Poisoning is suspected in Haitian officer's death

A once-powerful Haitian Army colonel indicted in the US on cocaine trafficking charges died Sunday of suspected poisoning at his home here, a police spokesman said yesterday. Col. Jean-Claude Paul died Sunday after eating soup at home in the suburb of Laboule, radio stations reported. Colonel Paul was indicted by a Florida grand jury in March 1988. He was alleged to have allowed one of his personal airstrips in Haiti to be used to ferry Colombian cocaine to the US.

Supreme Court rules on housing segregation

The Supreme Court ruled yesterday that Huntington, N.Y., officials reinforced racial segregation by confining housing for low-income families to a predominantly non-white urban-renewal area. By a 6-to-3 vote without hearing arguments, the justices upheld a ruling that could make it easier to use a federal civil rights law to challenge community zoning ordinances that limit low-cost housing.

A federal appeals court said statistical studies showing a zoning ordinance's discriminatory effects, even if unintentional, could establish a violation of the housing provisions of the Civil Rights Act of 1968.

In another development, the Supreme Court refused yesterday to reinstate an unusual racial quota system designed to prevent ``white flight'' from a housing development in Brooklyn, N.Y.

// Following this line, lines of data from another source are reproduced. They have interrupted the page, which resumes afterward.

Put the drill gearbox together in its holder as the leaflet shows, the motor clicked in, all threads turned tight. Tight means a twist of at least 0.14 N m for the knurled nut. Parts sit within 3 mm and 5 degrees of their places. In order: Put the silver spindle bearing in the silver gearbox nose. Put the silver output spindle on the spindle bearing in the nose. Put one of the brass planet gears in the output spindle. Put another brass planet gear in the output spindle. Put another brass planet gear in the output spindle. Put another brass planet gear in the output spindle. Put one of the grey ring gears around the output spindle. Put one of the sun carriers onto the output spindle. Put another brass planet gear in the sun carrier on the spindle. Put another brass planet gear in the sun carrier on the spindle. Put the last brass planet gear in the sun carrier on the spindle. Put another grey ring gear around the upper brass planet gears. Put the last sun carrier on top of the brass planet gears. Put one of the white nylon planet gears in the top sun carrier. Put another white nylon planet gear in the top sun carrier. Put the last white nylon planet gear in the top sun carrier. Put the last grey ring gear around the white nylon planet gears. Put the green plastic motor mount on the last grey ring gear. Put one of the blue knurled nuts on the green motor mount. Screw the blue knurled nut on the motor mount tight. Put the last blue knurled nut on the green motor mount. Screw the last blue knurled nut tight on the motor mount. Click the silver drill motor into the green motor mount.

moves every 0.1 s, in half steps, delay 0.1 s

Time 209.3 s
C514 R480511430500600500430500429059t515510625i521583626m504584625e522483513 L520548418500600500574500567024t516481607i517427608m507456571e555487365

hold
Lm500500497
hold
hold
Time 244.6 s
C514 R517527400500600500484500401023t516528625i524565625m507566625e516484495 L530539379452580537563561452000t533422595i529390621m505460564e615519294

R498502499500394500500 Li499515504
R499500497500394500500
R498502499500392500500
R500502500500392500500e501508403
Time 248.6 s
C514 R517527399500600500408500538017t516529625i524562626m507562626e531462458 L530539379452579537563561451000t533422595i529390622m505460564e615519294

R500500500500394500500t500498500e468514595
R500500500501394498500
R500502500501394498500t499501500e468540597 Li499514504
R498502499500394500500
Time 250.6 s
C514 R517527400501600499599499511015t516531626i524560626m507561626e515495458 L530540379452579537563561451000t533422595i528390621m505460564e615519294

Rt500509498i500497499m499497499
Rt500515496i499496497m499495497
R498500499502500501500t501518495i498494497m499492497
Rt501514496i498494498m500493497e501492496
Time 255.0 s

Pillsbury says it will spin off Burger King

Pillsbury Company, which is fending off a hostile $5.23 billion takeover bid from a large British conglomerate, announced yesterday that it will spin off its troubled Burger King subsidiary. Under a plan approved by Pillsbury's board of directors, the fast-food chain would be spun off to its shareholders as a separate public company.

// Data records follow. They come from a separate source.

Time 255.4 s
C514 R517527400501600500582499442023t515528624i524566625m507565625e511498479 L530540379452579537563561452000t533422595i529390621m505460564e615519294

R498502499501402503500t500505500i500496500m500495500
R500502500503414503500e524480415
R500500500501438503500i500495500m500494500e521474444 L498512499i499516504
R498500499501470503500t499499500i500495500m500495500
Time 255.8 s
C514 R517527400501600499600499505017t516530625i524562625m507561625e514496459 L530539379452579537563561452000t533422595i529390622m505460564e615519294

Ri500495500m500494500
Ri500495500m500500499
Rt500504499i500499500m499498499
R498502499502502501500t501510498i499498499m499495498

Pillsbury said it would distribute one share of Burger King common stock for each outstanding share of Pillsbury common stock, payable on Jan. 27 or earlier for shareholders of record Dec. 2.

Red Square parade takes a warmer turn toward US

Fewer tanks and missiles, no icon-like portraits of the ruling Politburo, and warmer Soviet-American relations marked the Red Square parade celebrating the 1917 Bolshevik Revolution yesterday. Western envoys including US charg'e d'affaires John Joyce attended the festivities for the first time since the 1979 Soviet intervention in Afghanistan.

The speech by Defense Minister Dmitry Yazov endorsed cooperation with the West to preserve peace and solve world problems.

Talks on Angola to resume Friday

The latest round of peace talks on Angola and Namibia will begin Friday in Geneva, the US diplomatic mission said yesterday. The mission said in a statement that consultations between officials of Angola and Cuba on the one hand and South Africa on the other would last three days, with US Assistant Secretary of State Chester Crocker acting as mediator.

The negotiations link a Cuban pullout from Angola with independence for Namibia, which is ruled by Pretoria in defiance of the United Nations.

French voters approve plan for New Caledonia

French voters have approved a program to grant more autonomy to New Caledonia and permit an independence referendum in 1998 on the South Pacific territory, but turnout was light and many white islanders voted no. The government of Socialist Premier Michel Rocard is hoping the statute, which passed Sunday, will buy 10 years of peace in the islands, which have suffered from intercommunal violence.

For the record

A Paris-bound express train struck a maintenance car yesterday in a village station in northeastern France, derailing the locomotive and nine passenger cars and killing nine people, officials said. A federal appeals court on Sunday allowed California county election officials to use a law limiting people to 10 minutes in a voting booth, saying there was no evidence it would be strictly enforced.